だが、戦況はすぐに把握できた。まだどちらかが優勢というわけではないが、ニームとジナイーダが困惑している様子はわかった。
どうやら二人が放つルーンがアプリリアージェ達には効いていないのだ。
今まさにニームが放った電撃が、アプリリアージェの体の前で霧散した。
お返しというわけでもないだろうが、次の詠唱を始めようとしたニームに、アプリリアージェが小さな落雷を落とした。もちろんニームにかかっている強化ルーンで効果はない。
だが、強化ルーンに弾かれる度にドンドンと派手な音を立てるだけで、効果が見込めない弱い稲妻を、アプリリアージェは放ち続けていた。
それだけ見れば互角と言えたが、アプリリアージェ側の表情には余裕があった。
その原因、いや理由に、エイルは思い至った。
ティアナである。アプリリアージェもファルケンハインも、そしておそらくエルデもティアナの体に触れているのである。
キャンセラという特殊な体質を持つティアナの体に。
ニームの空間固定ルーンはティアナと、ティアナに触れていた者には効かなかったのだ。彼らは会場内が暗いのを利用して気配を消しながら、絶体絶命状態のエルデを救うために行動を開始したのであろう。
そして……エイルの視界にまた別の人影が動くのが見えた。
アプリリアージェの一見無意味とも思える連続した稲妻攻撃の意図が、そこにあったのだ。二人の人物をジナイーダとニーム、それぞれの背後に近づける為、アプリリアージェは音の出る稲妻攻撃で二人のルーナーの注意を引いていたのである。劇場に人が居なければ、より大きな落雷を連続して使用することによって短時間で強化ルーンを剥ぎ取る事ができたかもしれない。だが彼女がとったのは、より確実な方法だったのだ。

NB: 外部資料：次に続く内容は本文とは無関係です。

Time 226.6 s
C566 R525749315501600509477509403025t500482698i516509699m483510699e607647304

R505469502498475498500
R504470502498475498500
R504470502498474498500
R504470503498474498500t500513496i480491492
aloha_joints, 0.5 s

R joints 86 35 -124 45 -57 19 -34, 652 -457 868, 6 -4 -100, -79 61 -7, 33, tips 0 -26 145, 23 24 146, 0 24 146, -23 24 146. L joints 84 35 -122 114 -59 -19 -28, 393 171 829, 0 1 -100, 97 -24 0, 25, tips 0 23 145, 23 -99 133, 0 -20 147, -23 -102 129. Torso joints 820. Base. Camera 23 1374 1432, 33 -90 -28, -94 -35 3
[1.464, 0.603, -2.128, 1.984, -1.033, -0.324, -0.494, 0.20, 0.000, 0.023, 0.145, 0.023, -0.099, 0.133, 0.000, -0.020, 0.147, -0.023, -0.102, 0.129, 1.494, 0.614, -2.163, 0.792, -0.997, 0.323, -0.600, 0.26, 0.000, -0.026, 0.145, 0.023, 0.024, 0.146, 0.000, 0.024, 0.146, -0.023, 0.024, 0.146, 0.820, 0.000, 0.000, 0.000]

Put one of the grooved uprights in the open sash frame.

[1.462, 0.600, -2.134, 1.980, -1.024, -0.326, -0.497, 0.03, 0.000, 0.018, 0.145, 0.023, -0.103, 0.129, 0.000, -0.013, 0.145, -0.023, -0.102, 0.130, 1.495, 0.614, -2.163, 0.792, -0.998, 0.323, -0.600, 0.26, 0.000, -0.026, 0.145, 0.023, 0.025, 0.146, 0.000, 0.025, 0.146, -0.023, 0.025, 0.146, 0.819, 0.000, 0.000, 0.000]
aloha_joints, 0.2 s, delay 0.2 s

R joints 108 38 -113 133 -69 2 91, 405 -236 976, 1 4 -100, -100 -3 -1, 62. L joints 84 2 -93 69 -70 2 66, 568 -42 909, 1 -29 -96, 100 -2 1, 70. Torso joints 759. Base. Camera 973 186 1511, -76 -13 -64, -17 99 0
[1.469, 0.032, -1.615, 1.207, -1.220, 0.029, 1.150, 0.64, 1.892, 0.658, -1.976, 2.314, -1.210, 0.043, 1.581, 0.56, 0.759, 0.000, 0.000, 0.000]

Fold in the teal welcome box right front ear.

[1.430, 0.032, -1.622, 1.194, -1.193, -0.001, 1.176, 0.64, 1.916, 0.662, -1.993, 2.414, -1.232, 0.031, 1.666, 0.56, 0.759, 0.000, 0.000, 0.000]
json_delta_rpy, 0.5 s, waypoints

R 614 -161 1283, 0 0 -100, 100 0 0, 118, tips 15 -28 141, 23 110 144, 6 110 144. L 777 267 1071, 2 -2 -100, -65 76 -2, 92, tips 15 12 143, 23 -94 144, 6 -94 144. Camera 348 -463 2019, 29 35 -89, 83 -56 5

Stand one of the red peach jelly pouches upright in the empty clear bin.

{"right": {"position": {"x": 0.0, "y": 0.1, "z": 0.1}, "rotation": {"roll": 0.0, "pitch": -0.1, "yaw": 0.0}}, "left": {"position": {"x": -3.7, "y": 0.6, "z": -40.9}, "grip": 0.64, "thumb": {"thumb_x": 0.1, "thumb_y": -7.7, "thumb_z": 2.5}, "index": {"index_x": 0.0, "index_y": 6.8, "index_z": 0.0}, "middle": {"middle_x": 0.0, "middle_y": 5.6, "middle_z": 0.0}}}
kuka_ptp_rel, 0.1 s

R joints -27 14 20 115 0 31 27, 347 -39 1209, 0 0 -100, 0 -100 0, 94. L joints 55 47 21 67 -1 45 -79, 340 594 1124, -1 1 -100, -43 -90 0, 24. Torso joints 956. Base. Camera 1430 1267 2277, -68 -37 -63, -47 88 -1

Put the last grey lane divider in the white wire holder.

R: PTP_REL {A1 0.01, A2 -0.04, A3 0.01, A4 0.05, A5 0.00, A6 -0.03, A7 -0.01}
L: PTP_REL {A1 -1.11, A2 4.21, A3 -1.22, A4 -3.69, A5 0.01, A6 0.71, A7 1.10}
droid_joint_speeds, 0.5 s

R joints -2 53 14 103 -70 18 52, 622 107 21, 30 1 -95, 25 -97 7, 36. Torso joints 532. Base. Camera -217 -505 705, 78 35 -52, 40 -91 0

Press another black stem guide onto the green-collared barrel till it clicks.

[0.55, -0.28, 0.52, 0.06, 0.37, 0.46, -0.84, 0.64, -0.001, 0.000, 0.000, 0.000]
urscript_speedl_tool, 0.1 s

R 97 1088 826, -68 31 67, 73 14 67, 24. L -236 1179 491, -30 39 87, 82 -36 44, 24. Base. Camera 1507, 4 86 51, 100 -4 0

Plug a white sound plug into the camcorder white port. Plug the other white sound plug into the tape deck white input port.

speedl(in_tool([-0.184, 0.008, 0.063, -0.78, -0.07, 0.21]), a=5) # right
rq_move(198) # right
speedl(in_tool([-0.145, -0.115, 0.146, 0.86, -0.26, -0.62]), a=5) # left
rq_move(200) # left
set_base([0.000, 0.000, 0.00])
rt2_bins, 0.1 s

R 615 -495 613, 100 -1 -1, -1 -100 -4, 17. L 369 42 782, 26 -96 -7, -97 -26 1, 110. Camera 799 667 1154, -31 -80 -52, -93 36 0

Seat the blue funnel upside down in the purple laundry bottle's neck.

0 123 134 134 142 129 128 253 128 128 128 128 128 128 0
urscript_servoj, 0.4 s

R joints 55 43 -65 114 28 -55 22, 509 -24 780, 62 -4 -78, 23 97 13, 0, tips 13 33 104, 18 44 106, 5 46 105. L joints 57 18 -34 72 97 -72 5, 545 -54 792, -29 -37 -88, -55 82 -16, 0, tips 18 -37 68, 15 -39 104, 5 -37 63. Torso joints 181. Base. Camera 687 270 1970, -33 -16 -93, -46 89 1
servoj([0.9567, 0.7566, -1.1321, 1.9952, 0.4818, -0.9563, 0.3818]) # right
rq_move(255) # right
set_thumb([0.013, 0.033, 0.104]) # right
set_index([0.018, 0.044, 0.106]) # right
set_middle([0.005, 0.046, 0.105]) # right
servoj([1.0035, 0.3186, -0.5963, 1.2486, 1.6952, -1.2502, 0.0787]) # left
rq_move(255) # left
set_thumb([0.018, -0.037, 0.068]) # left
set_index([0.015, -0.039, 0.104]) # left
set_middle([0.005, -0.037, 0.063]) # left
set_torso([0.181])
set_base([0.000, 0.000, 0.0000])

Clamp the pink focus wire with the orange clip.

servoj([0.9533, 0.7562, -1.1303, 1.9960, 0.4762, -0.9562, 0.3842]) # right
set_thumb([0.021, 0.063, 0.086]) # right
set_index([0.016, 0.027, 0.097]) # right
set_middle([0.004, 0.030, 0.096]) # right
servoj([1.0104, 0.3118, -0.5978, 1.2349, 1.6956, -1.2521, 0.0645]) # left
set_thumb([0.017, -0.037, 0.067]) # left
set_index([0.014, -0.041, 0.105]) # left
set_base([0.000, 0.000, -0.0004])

二人のアルヴが、ニームとジナイーダをルーンではなく、アルヴの持つその腕力で突き飛ばした時、その確実な方法が発動し、突然始まったルーナー同士の戦いは、同じく突然幕を閉じた。
ニームとジナイーダは、ティアナに向かって突き飛ばされたのだ。十メートルも離れていなかった二人は、手を伸ばしたティアナによってルーナーとしての能力を一時封じられる事になった。
直後にラウがジナイーダに拘束ルーンをかけ、三眼ではあるが、後はただの小柄な少女となったニームは、ファルケンハインによっていともたやすく両腕を後ろ手に縛られ、そのまま猿ぐつわを噛まされた。